Stanford CS236: Deep Generative Models I 2023 I Lecture 17 - Discrete Latent Variable Models
Score-Based Diffusion Models (SDMs)
- SDMs are closely connected to noising diffusion probabilistic models (DDPMs).
- DDPMs can be interpreted as a VAE where the encoder adds noise to the data and the decoder denoises it.
- Optimizing the evidence lower bound in DDPMs corresponds to learning a sequence of denoisers, similar to noise conditional score models.
- The diffusion version of DDPMs considers a continuous spectrum of noise levels, allowing for more efficient sampling and likelihood evaluation.
- The process of adding noise is described by a stochastic differential equation (SDE).
- The drift term in the SDE becomes important when reversing the direction of time.
- The reverse SDE has a drift term that is the score of the corresponding perturbed data density at time T.
- Both the forward and reverse SDEs describe the same kind of trajectories, and the only difference is the direction of time.
- Score-based models can be used to learn generative models by estimating score functions using a neural network.
- The score-based MCMC method uses Langevin dynamics to generate samples from a density corresponding to a given time.
- Discretizing the time axis in the score-based SDE leads to numerical errors, which can be reduced by using larger Langevin dynamics steps.
- Score-based models can be converted into flow models by eliminating noise at every step, resulting in an infinitely deep continuous time normalizing flow model.
Efficient Sampling Techniques
- The sampling process in SDMs can be reinterpreted as solving an ODE, where the dynamics of the ODE are defined by the score function of the diffusion model.
- This perspective allows for leveraging techniques from numerical analysis and scientific computing to improve sampling efficiency and generate higher-quality samples.
- Consistency models are neural networks that directly output the solution of the ODE, enabling fast sampling procedures.
- Parallel-in-time methods can further accelerate the sampling process by leveraging multiple GPUs to compute the solution of the ODE in parallel.
- Distillation techniques can be used to train student models that can approximate the solution of the ODE in fewer steps, leading to even faster sampling.
Stable Diffusion
- Stable Diffusion uses a latent diffusion model, which adds an extra encoder and decoder layer at the beginning of the model.
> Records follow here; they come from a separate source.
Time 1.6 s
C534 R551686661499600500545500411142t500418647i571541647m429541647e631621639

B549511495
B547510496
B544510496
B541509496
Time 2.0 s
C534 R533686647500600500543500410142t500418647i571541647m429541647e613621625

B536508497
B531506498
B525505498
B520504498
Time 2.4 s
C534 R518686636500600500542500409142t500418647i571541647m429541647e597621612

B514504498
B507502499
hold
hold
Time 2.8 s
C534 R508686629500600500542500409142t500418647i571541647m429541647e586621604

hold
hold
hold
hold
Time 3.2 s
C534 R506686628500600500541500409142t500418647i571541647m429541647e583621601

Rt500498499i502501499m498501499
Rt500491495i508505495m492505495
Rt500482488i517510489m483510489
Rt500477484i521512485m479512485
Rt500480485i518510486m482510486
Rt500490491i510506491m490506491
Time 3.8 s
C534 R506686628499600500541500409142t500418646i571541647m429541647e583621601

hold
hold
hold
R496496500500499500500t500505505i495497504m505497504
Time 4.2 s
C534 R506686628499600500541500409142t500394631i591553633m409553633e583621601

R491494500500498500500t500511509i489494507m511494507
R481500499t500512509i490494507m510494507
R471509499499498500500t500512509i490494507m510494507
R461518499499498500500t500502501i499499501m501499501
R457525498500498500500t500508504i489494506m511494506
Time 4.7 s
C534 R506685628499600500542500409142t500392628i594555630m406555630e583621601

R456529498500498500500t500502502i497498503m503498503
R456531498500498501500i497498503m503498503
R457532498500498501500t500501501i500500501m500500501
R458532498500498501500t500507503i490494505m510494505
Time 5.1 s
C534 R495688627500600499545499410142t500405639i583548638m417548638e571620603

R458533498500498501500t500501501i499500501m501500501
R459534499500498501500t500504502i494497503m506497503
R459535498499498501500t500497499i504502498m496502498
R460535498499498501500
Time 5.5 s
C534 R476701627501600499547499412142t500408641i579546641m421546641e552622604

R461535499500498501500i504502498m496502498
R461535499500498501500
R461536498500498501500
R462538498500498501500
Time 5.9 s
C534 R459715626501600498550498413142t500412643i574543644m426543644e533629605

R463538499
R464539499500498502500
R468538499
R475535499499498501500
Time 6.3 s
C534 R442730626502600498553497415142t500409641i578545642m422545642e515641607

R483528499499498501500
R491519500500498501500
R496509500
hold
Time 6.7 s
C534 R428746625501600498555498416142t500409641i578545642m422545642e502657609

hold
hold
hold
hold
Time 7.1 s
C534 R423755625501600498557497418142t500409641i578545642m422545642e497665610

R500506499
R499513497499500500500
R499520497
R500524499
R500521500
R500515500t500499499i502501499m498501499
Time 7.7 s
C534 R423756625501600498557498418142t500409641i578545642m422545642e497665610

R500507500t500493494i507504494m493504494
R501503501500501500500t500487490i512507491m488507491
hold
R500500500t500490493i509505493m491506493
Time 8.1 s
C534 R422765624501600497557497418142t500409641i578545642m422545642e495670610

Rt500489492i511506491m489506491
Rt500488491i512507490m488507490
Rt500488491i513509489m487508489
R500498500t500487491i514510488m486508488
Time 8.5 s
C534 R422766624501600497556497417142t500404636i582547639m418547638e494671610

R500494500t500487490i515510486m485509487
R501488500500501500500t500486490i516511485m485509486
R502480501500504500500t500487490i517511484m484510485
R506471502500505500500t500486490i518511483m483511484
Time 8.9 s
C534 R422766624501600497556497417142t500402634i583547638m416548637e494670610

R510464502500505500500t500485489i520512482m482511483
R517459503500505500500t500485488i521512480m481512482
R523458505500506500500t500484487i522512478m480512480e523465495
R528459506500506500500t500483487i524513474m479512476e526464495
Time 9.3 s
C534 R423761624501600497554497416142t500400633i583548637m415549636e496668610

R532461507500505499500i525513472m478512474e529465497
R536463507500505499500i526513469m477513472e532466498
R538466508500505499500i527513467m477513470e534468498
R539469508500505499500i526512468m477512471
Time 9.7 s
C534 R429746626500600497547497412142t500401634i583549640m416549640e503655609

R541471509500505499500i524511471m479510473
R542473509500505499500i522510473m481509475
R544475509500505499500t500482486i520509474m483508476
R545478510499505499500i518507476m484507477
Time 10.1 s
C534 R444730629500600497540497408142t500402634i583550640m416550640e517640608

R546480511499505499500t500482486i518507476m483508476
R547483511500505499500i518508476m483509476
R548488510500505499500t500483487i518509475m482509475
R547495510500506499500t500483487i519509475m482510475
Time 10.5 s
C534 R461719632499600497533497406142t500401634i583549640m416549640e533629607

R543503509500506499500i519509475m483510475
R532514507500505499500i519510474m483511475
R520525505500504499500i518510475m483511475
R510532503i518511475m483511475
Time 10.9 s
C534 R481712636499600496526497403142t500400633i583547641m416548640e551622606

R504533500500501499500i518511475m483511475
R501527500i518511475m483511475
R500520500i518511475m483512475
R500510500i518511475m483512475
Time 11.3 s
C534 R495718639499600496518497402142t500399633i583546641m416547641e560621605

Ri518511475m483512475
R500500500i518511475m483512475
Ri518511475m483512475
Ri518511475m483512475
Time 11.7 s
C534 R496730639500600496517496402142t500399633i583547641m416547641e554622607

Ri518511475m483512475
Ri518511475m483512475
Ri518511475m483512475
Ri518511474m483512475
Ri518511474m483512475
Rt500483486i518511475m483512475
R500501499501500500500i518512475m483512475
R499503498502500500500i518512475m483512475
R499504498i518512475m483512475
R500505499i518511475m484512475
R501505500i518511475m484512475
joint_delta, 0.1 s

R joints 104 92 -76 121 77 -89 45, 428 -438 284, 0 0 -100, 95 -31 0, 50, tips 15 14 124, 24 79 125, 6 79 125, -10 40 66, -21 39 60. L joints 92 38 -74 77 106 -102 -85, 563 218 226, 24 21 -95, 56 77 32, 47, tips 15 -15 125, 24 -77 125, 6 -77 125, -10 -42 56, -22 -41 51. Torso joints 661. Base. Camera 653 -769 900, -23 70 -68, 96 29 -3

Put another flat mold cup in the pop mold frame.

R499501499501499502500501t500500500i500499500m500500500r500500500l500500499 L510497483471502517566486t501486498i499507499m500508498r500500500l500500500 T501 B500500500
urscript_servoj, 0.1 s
- This allows for faster training on low-resolution images or low-dimensional data.
- Stable Diffusion pre-trains the outer encoder and then keeps it fixed while training the diffusion model over the latent space.
- To incorporate text into the model, a pre-trained language model is used to map the text to a vector representation, which is then fed into the neural network architecture.
Conditional Generation
- To control the generation process without training a different model, the prior distribution of the generative model is combined with a classifier's likelihood to sample from the conditional distribution of images given a specific label.
- Computing the denominator of the posterior distribution is intractable, making it difficult to directly sample from the posterior.
- Working at the level of scores simplifies the computation of the posterior score, allowing for easy incorporation of pre-trained models and classifiers.
- By modifying the drift in the SDE or ODE to include the score of the classifier, one can steer the generative process towards images that are consistent with a desired class or caption.
- Classifier-free guidance is a technique that avoids explicit classifier training by taking the difference of two diffusion models, one conditioned on side information and the other not.